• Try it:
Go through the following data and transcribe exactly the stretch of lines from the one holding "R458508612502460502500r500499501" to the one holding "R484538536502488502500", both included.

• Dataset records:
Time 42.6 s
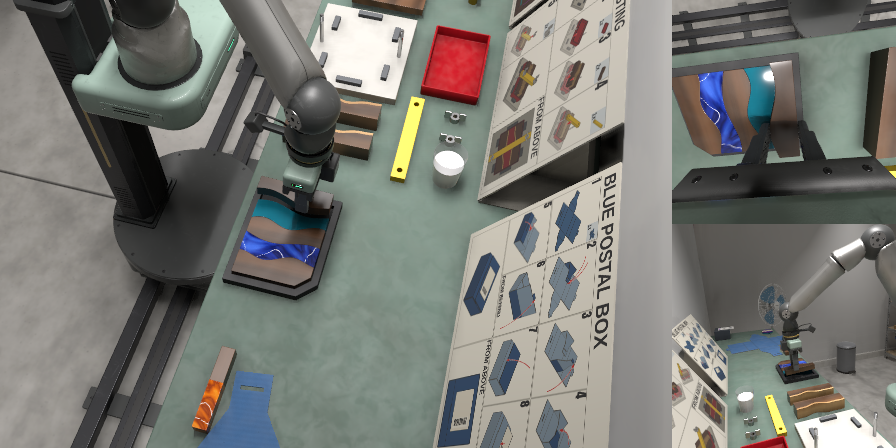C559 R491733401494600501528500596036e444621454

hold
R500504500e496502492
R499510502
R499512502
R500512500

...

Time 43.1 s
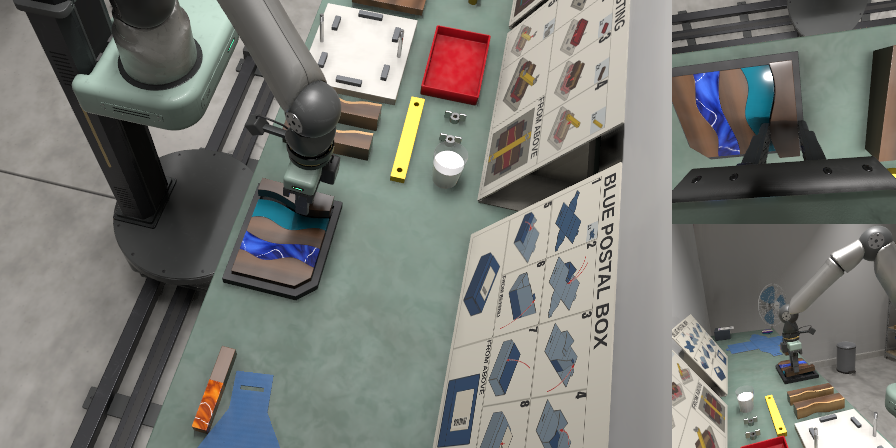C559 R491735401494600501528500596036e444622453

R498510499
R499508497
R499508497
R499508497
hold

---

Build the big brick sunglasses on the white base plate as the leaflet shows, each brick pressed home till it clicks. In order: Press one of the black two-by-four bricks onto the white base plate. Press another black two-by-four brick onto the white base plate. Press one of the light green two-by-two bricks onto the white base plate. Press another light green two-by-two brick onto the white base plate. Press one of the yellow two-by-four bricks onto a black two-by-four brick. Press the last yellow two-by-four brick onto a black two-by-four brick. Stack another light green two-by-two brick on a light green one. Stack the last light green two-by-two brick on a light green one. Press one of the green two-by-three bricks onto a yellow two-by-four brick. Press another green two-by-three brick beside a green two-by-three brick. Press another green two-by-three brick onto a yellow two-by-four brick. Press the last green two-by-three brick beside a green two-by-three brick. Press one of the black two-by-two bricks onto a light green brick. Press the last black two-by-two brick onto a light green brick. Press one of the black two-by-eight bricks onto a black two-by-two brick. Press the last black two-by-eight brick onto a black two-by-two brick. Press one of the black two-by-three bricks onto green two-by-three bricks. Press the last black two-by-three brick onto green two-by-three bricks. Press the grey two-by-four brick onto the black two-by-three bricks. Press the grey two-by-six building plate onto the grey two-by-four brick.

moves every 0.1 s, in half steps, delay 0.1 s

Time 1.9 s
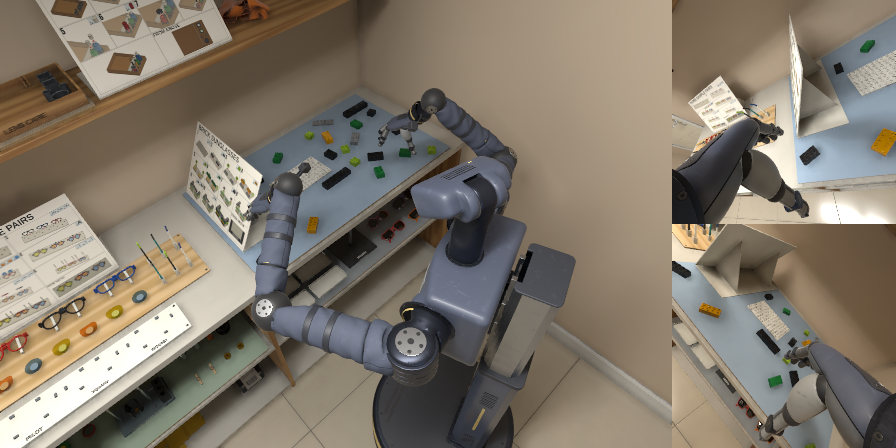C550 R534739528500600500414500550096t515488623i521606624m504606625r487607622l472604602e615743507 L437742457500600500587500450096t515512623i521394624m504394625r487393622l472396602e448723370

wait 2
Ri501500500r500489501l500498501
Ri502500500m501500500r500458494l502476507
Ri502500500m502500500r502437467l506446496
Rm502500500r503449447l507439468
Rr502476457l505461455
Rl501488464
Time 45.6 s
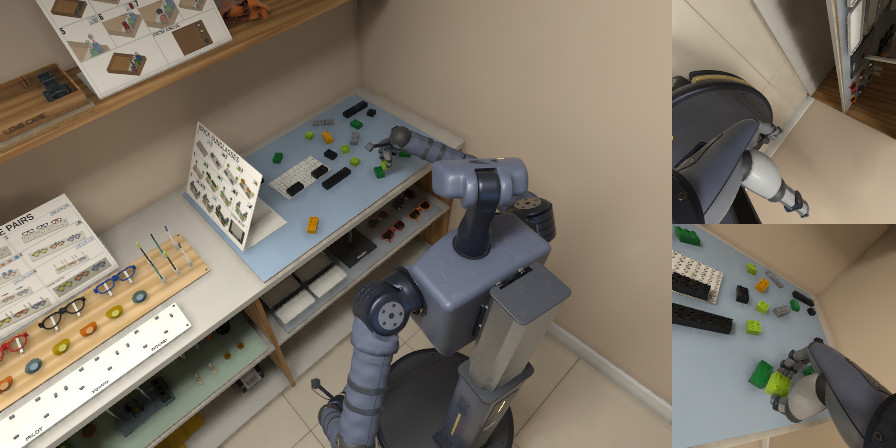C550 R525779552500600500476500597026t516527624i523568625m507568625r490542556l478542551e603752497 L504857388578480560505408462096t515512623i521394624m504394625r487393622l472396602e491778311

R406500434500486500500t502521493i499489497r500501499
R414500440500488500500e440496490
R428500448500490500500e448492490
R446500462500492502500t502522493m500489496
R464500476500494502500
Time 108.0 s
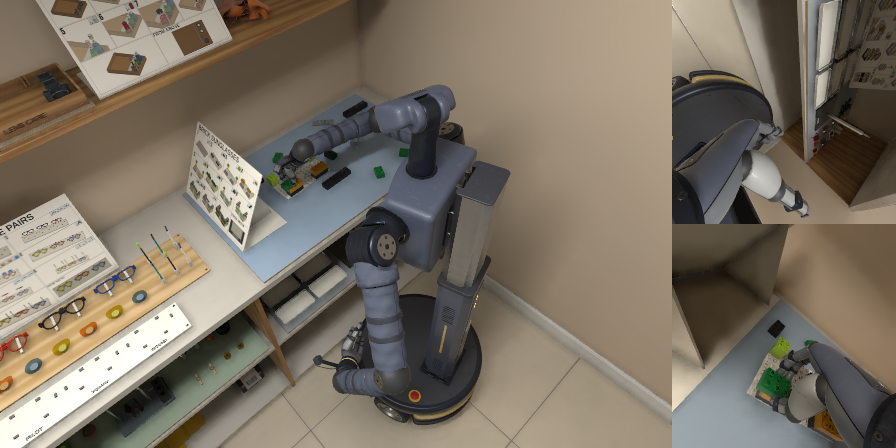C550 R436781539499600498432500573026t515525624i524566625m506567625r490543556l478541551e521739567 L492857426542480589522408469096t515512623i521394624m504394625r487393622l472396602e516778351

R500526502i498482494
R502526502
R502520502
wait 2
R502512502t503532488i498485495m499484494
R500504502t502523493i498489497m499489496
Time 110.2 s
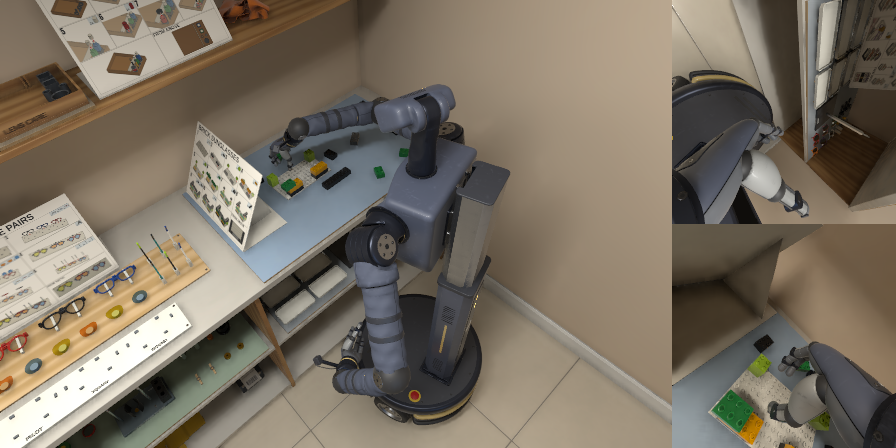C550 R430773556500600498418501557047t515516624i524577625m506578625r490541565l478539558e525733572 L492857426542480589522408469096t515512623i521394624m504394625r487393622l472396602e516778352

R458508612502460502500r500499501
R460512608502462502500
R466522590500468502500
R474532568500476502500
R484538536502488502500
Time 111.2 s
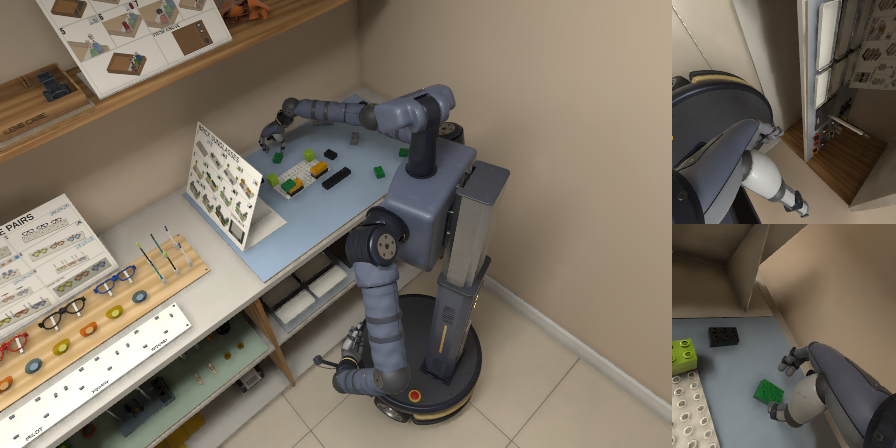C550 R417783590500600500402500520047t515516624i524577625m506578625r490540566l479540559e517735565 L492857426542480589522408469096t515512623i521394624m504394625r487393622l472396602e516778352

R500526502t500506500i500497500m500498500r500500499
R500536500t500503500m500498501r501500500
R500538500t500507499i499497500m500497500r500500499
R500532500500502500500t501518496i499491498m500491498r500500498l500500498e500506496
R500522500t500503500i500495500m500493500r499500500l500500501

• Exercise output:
R458508612502460502500r500499501
R460512608502462502500
R466522590500468502500
R474532568500476502500
R484538536502488502500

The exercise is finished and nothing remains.